Nothing Barred is a 1961 British black and white comedy film directed by Darcy Conyers and starring Brian Rix, Leo Franklyn and Naunton Wayne. It was written by John Chapman.

==Plot==
Penniless Lord Whitebait plans to save his dwindling fortunes by opening his stately home, Whitebait Manor near Egham, to the public. But public interest proves minimal, and with rapidly mounting debts and the spiralling costs of his daughter's upcoming wedding threatening to ruin him, Whitebait is forced to take desperate measures. He and his servant Spankforth plot to stage the theft of a valuable painting from Whitebait Manor.

They go to Wormwood Scrubs prison to collect a suitable prisoner being released, but in error collect Wilfred Sapling, a plumber who has been doing repairs in the prison. Their conversation to get the man to steal a painting is at cross purposes and he thinks they are discussing plumbing. Meanwhile, elsewhere, a real burglar – Barger – chooses his next target and throws a dart at a map, hitting the town of Egham. Barger attempts to rob Whitebait Manor but is caught and sent to prison. Sapling goes to the prison to repair the plumbing and helps Barger and other convicts escape through the sewers dressed as a church choir. Sapling follows them and he in turn is pursued by PC Budgie. Sapling and Barger steal a police car to escape but are caught by the police.

==Cast==

- Brian Rix as Wilfred Sapling
- Leo Franklyn as Barger
- Naunton Wayne as Lord Whitebait
- Charles Heslop as Spankforth
- Ann Firbank as Lady Katherine
- John Slater as Warder Lockitt
- Vera Pearce as Lady Millicent
- Arnold Bell as Governor
- Alexander Gauge as traffic policeman
- Jack Watling as Peter Brewster
- Irene Handl as Elsie
- Bernard Cribbins as the lodger
- Wally Patch as magazine stall proprietor (billed as Walter Patch)
- Wilfrid Lawson as Albert
- Terry Scott as PC Budgie
- Henry Kendall as parson
- Lionel Ngakane as convict
- Raymond Ray as convict
- Andrew Sachs as convict
- Denis Shaw as convict

==Production==
The Night We Dropped a Clanger led to a three-picture deal with British Lion for Brian Rix and Darcy Conyears to make series of "The Night We" movies. The first was The Night We Got the Bird followed by The Night We Sprang a Leak and The Night We Had a Dream. Conyears said "“I know people will compare us with the ‘ Carry On’ series but that doesn't worry us. If we're half as successful as Peter Rogers we shall be very happy."

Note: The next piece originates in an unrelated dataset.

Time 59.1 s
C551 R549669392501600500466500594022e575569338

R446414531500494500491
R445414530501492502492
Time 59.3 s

"I suppose it is unusual to be making follow-ups of pictures that haven't yet been tested by the public, but the distributors seem confident enough," said Conyers in August 1960 while making Leak. "In fact, they've given marvellous deal—and first-class working conditions. From starting day to completion we are never interfered with, no sudden script changes or someone breathing down your neck. We are left free to get on with it in the way we think best.”

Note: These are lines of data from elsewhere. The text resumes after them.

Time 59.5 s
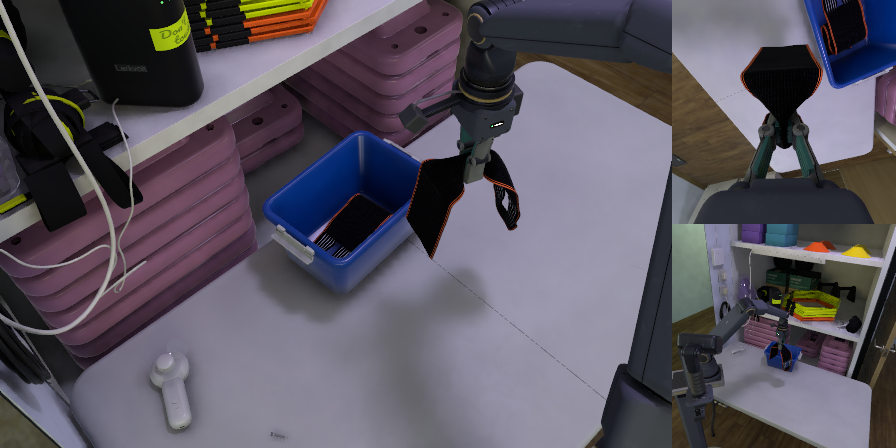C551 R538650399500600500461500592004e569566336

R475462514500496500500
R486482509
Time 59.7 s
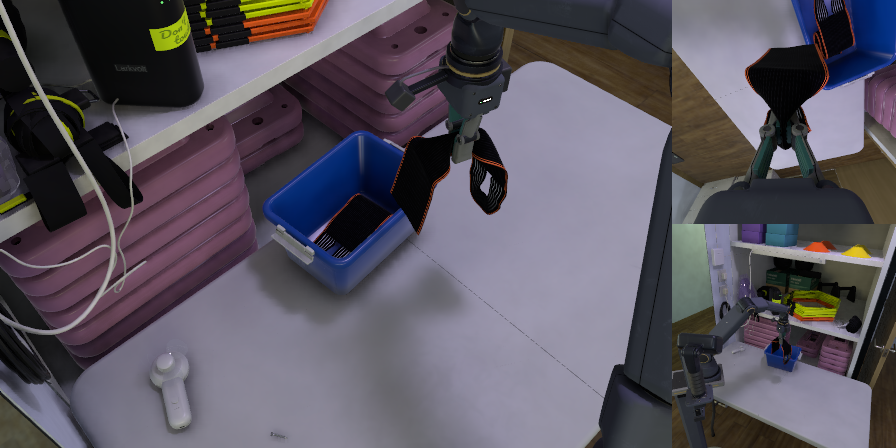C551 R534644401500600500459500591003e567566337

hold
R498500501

However Bird did not do well commercially so The Night We Got the Bird was retitled Nothing Barred.

==Critical reception==
The Monthly Film Bulletin wrote: "A typical Whitehall farce which soon abandons its mistaken identity theme for the lunacy of a mass prison break. On the way the flimsy plot takes in plenty of trouser-shedding, good-natured fun at the expense of the law, the hard-up aristocracy and the stately home racket, and finds room for Brian Rix's celebrated female impersonation act. Too much is laboured, but the improvisations of Leo Franklyn, Naunton Wayne, Charles Heslop, John Slater and Irene Handl fill out the nit-witted fringe."

TV Guide gave the film two out of four stars, and noted, "Another amusing farce by the Rix-Conyers team."